Uphill battle for additional US money fund regulation

27 Aug, 2012

US authorities face a tough battle to further regulate the $2.4 trillion money market fund industry after an intense lobbying campaign and internal dissension defeated a proposal at the Securities and Exchange Commission.
The action now likely moves to the Financial Stability Oversight Council, a group including leading regulators and the Treasury Secretary, established by the 2010 Dodd-Frank Act to eliminate threats to the financial system that might otherwise fall through the gaps between agencies.
But the council will have to overcome the same industry forces that turned back the SEC plan and it has less clear authority over fund matters, according to legal analysts.
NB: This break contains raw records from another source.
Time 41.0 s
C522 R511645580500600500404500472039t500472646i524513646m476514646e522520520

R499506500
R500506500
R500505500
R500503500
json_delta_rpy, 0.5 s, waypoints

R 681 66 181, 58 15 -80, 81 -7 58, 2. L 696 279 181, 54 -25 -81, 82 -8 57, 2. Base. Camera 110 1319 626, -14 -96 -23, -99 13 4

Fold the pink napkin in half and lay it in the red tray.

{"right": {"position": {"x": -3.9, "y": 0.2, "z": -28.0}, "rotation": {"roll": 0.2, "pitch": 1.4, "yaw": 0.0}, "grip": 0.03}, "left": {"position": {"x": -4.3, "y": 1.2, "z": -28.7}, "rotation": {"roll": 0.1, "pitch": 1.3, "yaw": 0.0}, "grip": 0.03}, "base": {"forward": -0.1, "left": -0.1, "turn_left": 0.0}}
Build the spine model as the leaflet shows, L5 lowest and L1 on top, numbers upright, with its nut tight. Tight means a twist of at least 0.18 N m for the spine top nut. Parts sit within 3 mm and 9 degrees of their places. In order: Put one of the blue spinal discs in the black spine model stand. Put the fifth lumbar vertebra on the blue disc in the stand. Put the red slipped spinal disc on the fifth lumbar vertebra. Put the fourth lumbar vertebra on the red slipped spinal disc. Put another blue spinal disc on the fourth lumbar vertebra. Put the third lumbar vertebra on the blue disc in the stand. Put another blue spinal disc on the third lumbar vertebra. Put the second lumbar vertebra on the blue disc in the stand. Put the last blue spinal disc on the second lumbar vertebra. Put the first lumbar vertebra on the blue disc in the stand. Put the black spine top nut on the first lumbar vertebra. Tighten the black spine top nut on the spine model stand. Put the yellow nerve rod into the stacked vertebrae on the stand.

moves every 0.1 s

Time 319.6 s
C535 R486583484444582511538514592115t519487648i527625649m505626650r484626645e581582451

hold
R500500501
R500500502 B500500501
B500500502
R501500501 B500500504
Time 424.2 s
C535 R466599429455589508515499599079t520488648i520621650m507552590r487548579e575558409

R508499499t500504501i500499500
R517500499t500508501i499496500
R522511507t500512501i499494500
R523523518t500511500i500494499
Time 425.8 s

And, because the group is chaired by Treasury Secretary Timothy Geithner, the upcoming presidential election could dramatically change FSOC's focus before it has time to act.
Geithner "lacks the time and, more importantly, the personal conviction and credibility to drive this through in the remaining days of his tenure," Boston University law professor Cornelius Hurley said. "If it's Romney making the appointment, the issue is dead," added Hurley, who served as assistant general counsel at the Federal Reserve under Paul Volcker.
A Treasury spokeswoman did not immediately return a message seeking comment on Hurley's criticism.
Republican Presidential candidate Mitt Romney's campaign has not responded to questions about money funds this week.
Money funds were long a sleepy corner of the fund industry, collecting money from investors and serving as leading buyers of short-term debt from corporations, municipalities and the US government.